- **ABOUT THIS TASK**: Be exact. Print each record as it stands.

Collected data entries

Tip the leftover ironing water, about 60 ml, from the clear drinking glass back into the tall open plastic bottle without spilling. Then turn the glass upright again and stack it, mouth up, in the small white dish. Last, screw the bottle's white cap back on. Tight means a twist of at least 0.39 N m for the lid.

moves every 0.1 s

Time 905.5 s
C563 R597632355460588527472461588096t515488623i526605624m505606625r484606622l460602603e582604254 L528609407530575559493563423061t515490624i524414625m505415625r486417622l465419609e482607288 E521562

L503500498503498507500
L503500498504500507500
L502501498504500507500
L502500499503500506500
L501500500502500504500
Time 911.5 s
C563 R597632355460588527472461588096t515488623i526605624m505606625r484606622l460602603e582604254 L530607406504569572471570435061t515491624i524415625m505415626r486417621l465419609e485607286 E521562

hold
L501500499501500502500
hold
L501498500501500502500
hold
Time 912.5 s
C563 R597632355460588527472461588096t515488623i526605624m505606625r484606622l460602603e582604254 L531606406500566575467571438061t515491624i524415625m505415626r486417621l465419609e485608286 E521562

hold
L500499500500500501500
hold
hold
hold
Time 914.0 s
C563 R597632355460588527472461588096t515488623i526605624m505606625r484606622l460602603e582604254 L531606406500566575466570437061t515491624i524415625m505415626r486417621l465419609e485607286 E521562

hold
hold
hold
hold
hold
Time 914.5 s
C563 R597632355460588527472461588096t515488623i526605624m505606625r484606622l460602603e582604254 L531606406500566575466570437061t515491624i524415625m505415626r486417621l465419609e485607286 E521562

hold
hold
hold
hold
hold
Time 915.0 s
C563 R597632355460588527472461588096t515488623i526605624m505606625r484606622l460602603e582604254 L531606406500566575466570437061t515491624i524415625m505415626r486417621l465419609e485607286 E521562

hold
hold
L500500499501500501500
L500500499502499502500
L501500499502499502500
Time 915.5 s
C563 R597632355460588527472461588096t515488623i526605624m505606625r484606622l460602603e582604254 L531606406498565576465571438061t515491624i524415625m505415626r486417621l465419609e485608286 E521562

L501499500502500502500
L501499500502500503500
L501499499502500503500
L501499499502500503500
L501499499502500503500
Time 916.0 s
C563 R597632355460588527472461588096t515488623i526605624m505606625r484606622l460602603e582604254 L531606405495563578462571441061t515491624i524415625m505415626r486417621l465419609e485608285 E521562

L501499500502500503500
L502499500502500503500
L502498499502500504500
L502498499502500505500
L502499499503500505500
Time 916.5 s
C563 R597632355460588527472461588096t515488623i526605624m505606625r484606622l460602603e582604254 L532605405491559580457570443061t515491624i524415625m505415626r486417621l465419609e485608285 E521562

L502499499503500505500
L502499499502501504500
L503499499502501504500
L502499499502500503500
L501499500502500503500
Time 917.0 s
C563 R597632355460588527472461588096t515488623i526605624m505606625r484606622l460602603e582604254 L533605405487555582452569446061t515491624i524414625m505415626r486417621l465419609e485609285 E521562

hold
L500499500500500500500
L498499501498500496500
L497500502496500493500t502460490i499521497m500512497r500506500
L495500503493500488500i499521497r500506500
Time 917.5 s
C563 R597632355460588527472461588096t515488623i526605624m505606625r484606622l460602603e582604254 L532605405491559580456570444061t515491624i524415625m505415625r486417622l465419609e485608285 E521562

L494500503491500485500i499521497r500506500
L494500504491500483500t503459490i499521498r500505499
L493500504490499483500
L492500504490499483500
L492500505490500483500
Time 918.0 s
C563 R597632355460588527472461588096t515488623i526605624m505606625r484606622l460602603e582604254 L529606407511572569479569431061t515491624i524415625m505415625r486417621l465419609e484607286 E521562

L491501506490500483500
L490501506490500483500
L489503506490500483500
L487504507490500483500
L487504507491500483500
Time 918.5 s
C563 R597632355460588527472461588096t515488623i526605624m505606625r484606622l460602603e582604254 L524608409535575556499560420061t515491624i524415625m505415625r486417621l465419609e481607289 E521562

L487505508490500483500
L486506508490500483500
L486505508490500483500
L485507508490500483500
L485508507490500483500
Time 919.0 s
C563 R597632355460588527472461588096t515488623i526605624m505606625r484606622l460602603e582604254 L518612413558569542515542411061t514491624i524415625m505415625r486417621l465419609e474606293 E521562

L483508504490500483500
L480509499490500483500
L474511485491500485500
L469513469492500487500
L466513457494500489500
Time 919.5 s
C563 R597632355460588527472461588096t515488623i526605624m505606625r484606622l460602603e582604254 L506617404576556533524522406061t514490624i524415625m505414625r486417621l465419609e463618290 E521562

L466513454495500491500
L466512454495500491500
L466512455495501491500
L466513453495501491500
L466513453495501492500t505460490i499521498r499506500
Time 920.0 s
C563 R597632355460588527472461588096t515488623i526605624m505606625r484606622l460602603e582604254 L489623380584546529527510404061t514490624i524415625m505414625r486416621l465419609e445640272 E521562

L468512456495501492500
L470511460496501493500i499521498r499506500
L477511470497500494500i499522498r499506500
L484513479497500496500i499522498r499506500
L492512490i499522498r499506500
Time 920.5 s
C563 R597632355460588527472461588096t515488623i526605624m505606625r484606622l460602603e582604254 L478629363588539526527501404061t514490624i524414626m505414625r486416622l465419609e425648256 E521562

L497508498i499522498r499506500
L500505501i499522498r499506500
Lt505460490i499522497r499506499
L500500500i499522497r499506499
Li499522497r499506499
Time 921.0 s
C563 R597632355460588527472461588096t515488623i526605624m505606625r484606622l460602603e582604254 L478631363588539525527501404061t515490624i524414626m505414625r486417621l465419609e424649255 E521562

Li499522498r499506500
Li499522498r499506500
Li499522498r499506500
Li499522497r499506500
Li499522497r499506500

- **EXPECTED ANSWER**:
Tip the leftover ironing water, about 60 ml, from the clear drinking glass back into the tall open plastic bottle without spilling. Then turn the glass upright again and stack it, mouth up, in the small white dish. Last, screw the bottle's white cap back on. Tight means a twist of at least 0.39 N m for the lid.

moves every 0.1 s

Time 905.5 s
C563 R597632355460588527472461588096t515488623i526605624m505606625r484606622l460602603e582604254 L528609407530575559493563423061t515490624i524414625m505415625r486417622l465419609e482607288 E521562

L503500498503498507500
L503500498504500507500
L502501498504500507500
L502500499503500506500
L501500500502500504500
Time 911.5 s
C563 R597632355460588527472461588096t515488623i526605624m505606625r484606622l460602603e582604254 L530607406504569572471570435061t515491624i524415625m505415626r486417621l465419609e485607286 E521562

hold
L501500499501500502500
hold
L501498500501500502500
hold
Time 912.5 s
C563 R597632355460588527472461588096t515488623i526605624m505606625r484606622l460602603e582604254 L531606406500566575467571438061t515491624i524415625m505415626r486417621l465419609e485608286 E521562

hold
L500499500500500501500
hold
hold
hold
Time 914.0 s
C563 R597632355460588527472461588096t515488623i526605624m505606625r484606622l460602603e582604254 L531606406500566575466570437061t515491624i524415625m505415626r486417621l465419609e485607286 E521562

hold
hold
hold
hold
hold
Time 914.5 s
C563 R597632355460588527472461588096t515488623i526605624m505606625r484606622l460602603e582604254 L531606406500566575466570437061t515491624i524415625m505415626r486417621l465419609e485607286 E521562

hold
hold
hold
hold
hold
Time 915.0 s
C563 R597632355460588527472461588096t515488623i526605624m505606625r484606622l460602603e582604254 L531606406500566575466570437061t515491624i524415625m505415626r486417621l465419609e485607286 E521562

hold
hold
L500500499501500501500
L500500499502499502500
L501500499502499502500
Time 915.5 s
C563 R597632355460588527472461588096t515488623i526605624m505606625r484606622l460602603e582604254 L531606406498565576465571438061t515491624i524415625m505415626r486417621l465419609e485608286 E521562

L501499500502500502500
L501499500502500503500
L501499499502500503500
L501499499502500503500
L501499499502500503500
Time 916.0 s
C563 R597632355460588527472461588096t515488623i526605624m505606625r484606622l460602603e582604254 L531606405495563578462571441061t515491624i524415625m505415626r486417621l465419609e485608285 E521562

L501499500502500503500
L502499500502500503500
L502498499502500504500
L502498499502500505500
L502499499503500505500
Time 916.5 s
C563 R597632355460588527472461588096t515488623i526605624m505606625r484606622l460602603e582604254 L532605405491559580457570443061t515491624i524415625m505415626r486417621l465419609e485608285 E521562

L502499499503500505500
L502499499502501504500
L503499499502501504500
L502499499502500503500
L501499500502500503500
Time 917.0 s
C563 R597632355460588527472461588096t515488623i526605624m505606625r484606622l460602603e582604254 L533605405487555582452569446061t515491624i524414625m505415626r486417621l465419609e485609285 E521562

hold
L500499500500500500500
L498499501498500496500
L497500502496500493500t502460490i499521497m500512497r500506500
L495500503493500488500i499521497r500506500
Time 917.5 s
C563 R597632355460588527472461588096t515488623i526605624m505606625r484606622l460602603e582604254 L532605405491559580456570444061t515491624i524415625m505415625r486417622l465419609e485608285 E521562

L494500503491500485500i499521497r500506500
L494500504491500483500t503459490i499521498r500505499
L493500504490499483500
L492500504490499483500
L492500505490500483500
Time 918.0 s
C563 R597632355460588527472461588096t515488623i526605624m505606625r484606622l460602603e582604254 L529606407511572569479569431061t515491624i524415625m505415625r486417621l465419609e484607286 E521562

L491501506490500483500
L490501506490500483500
L489503506490500483500
L487504507490500483500
L487504507491500483500
Time 918.5 s
C563 R597632355460588527472461588096t515488623i526605624m505606625r484606622l460602603e582604254 L524608409535575556499560420061t515491624i524415625m505415625r486417621l465419609e481607289 E521562

L487505508490500483500
L486506508490500483500
L486505508490500483500
L485507508490500483500
L485508507490500483500
Time 919.0 s
C563 R597632355460588527472461588096t515488623i526605624m505606625r484606622l460602603e582604254 L518612413558569542515542411061t514491624i524415625m505415625r486417621l465419609e474606293 E521562

L483508504490500483500
L480509499490500483500
L474511485491500485500
L469513469492500487500
L466513457494500489500
Time 919.5 s
C563 R597632355460588527472461588096t515488623i526605624m505606625r484606622l460602603e582604254 L506617404576556533524522406061t514490624i524415625m505414625r486417621l465419609e463618290 E521562

L466513454495500491500
L466512454495500491500
L466512455495501491500
L466513453495501491500
L466513453495501492500t505460490i499521498r499506500
Time 920.0 s
C563 R597632355460588527472461588096t515488623i526605624m505606625r484606622l460602603e582604254 L489623380584546529527510404061t514490624i524415625m505414625r486416621l465419609e445640272 E521562

L468512456495501492500
L470511460496501493500i499521498r499506500
L477511470497500494500i499522498r499506500
L484513479497500496500i499522498r499506500
L492512490i499522498r499506500
Time 920.5 s
C563 R597632355460588527472461588096t515488623i526605624m505606625r484606622l460602603e582604254 L478629363588539526527501404061t514490624i524414626m505414625r486416622l465419609e425648256 E521562

L497508498i499522498r499506500
L500505501i499522498r499506500
Lt505460490i499522497r499506499
L500500500i499522497r499506499
Li499522497r499506499
Time 921.0 s
C563 R597632355460588527472461588096t515488623i526605624m505606625r484606622l460602603e582604254 L478631363588539525527501404061t515490624i524414626m505414625r486417621l465419609e424649255 E521562

Li499522498r499506500
Li499522498r499506500
Li499522498r499506500
Li499522497r499506500
Li499522497r499506500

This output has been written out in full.